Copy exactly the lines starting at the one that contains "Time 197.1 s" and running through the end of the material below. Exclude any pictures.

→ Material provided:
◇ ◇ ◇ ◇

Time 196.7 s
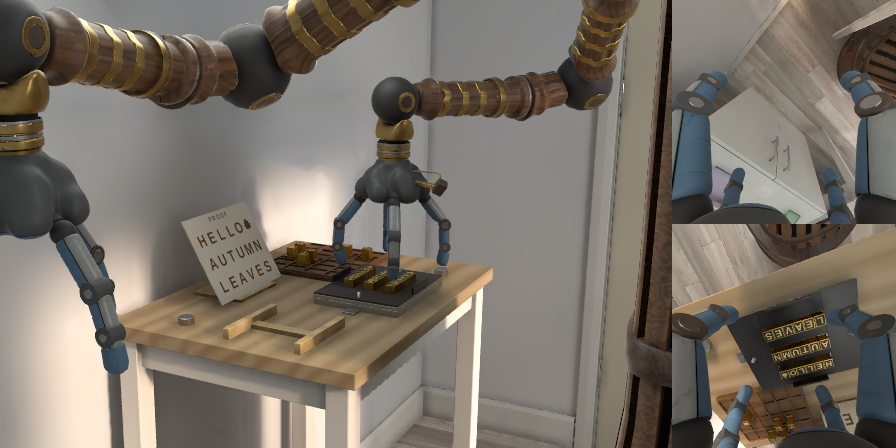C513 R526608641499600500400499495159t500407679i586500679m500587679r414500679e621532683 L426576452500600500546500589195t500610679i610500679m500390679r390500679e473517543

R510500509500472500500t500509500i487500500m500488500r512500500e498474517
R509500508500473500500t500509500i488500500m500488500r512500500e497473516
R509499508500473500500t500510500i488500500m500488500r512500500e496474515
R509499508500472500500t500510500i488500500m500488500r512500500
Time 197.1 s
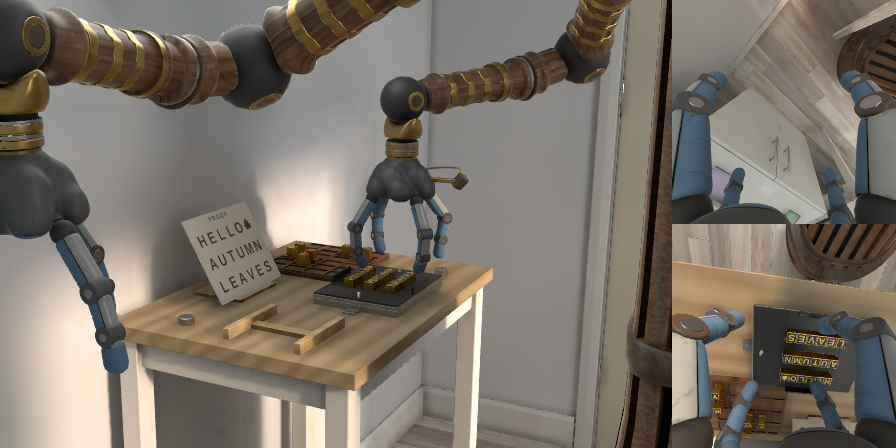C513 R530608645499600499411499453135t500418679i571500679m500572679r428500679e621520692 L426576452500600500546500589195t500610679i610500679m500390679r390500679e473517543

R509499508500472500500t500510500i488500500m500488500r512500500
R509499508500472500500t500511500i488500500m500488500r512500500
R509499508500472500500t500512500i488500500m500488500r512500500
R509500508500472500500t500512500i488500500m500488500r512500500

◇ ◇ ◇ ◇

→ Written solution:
Time 197.1 s
C513 R530608645499600499411499453135t500418679i571500679m500572679r428500679e621520692 L426576452500600500546500589195t500610679i610500679m500390679r390500679e473517543

R509499508500472500500t500510500i488500500m500488500r512500500
R509499508500472500500t500511500i488500500m500488500r512500500
R509499508500472500500t500512500i488500500m500488500r512500500
R509500508500472500500t500512500i488500500m500488500r512500500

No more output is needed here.